ビタミンは、大きく水溶性と脂溶性に分けられる。
世界で最初に発見されたビタミンはビタミンB1で、発見者は日本人の高木兼寛である。彼は初代海軍軍医総監で、東京慈恵会医科大学の創始者でもある。明治期の流行病に脚気(かっけ)があり、特に戦場の兵士は脚気で死亡する者が戦死者より多かった。そこで高木は海軍の食事をパンや麦飯に変え、肉や魚も取り入れたところ、脚気になる兵士はいなくなったのであった。時は1880年代である。
ここで高木がビタミンを発見していれば世界初のビタミン発見者となったはずだが、残念ながら彼は脚気の癒った理由が蛋白質だと信じてしまい、名誉を逃す事になってしまった。

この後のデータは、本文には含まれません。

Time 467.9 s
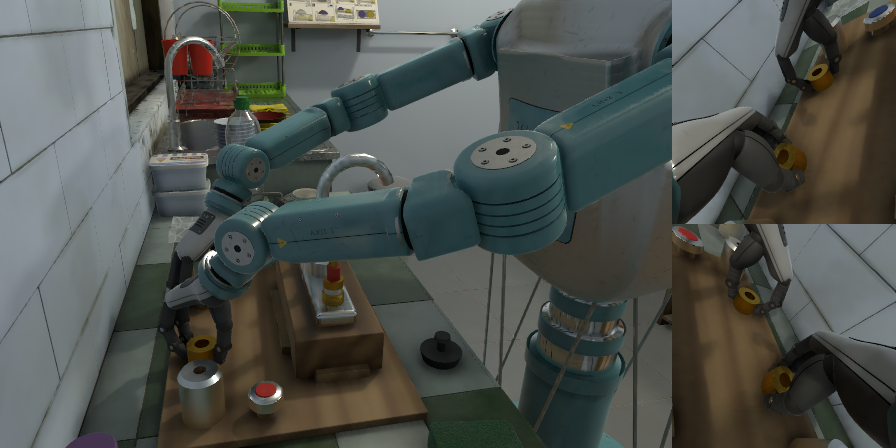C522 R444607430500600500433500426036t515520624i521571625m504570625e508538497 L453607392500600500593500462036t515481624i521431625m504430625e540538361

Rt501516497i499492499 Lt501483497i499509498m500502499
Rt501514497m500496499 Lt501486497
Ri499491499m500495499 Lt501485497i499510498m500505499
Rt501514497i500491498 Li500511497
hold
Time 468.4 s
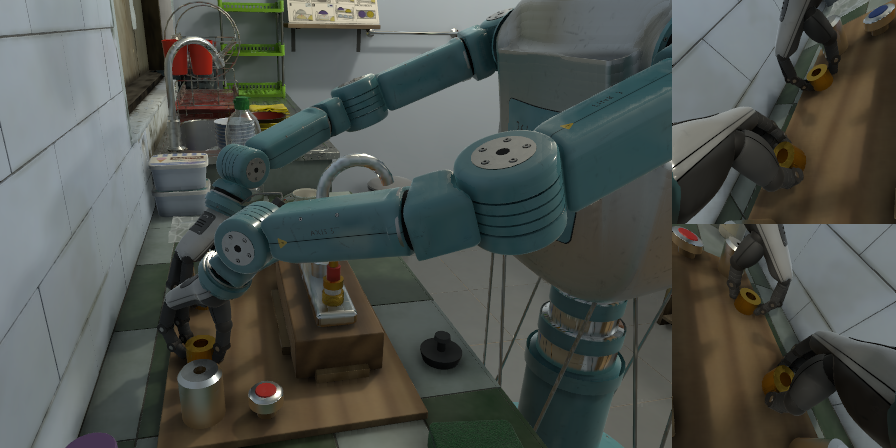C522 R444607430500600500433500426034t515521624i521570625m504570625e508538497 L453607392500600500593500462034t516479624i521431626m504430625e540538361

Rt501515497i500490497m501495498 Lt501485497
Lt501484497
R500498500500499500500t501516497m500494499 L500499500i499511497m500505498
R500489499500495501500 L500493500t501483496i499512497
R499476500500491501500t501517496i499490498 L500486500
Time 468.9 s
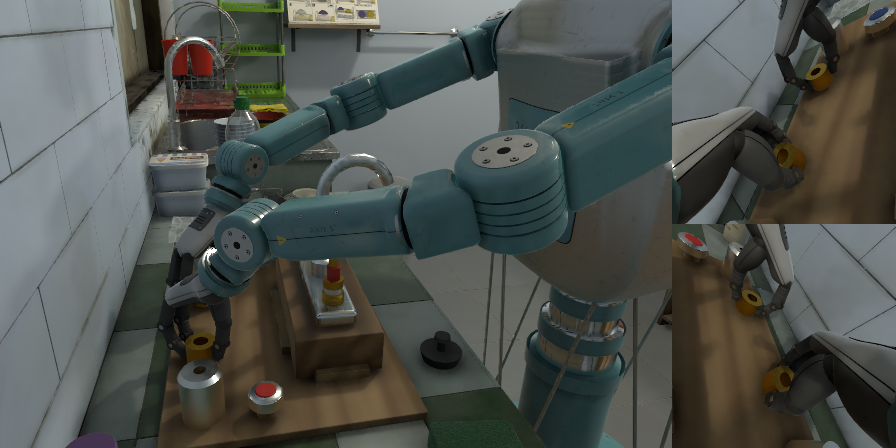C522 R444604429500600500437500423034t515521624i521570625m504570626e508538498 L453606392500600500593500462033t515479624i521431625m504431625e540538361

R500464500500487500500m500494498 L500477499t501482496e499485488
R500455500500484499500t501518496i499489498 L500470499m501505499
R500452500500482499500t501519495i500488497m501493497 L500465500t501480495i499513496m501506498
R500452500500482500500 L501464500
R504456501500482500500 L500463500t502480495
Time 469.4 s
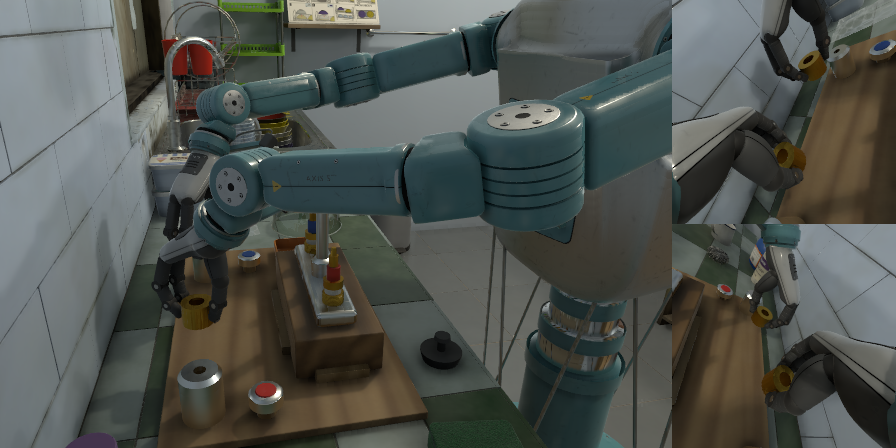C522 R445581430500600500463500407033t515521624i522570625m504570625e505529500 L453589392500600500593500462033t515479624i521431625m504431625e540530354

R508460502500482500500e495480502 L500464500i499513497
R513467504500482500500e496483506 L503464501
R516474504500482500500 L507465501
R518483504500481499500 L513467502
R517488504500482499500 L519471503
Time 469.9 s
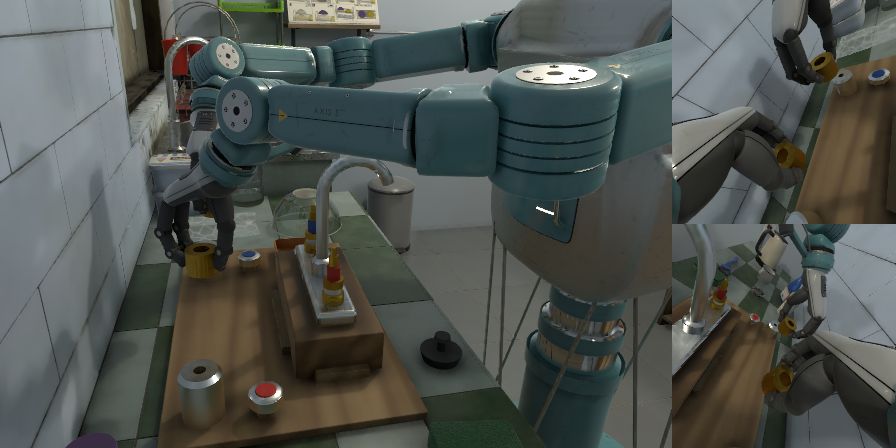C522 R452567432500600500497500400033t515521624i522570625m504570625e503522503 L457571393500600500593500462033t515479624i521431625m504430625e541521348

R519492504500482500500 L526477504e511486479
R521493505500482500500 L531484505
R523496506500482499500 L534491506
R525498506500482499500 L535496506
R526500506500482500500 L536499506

時は流れ1910(明治43)年、東京帝国大学農学部の教授、鈴木梅太郎が米糠に脚気防止に有効な成分(現在でいうビタミンB1)があることを見いだし、イネの学名oryzaから「オリザニン」と命名した。しかしながら当時の日本の医学会はこれを無視してしまったため、1年後に同一物質を発見したポーランド人カシミール・フンクが命名した「ビタミン」の名が一般化することになったのである。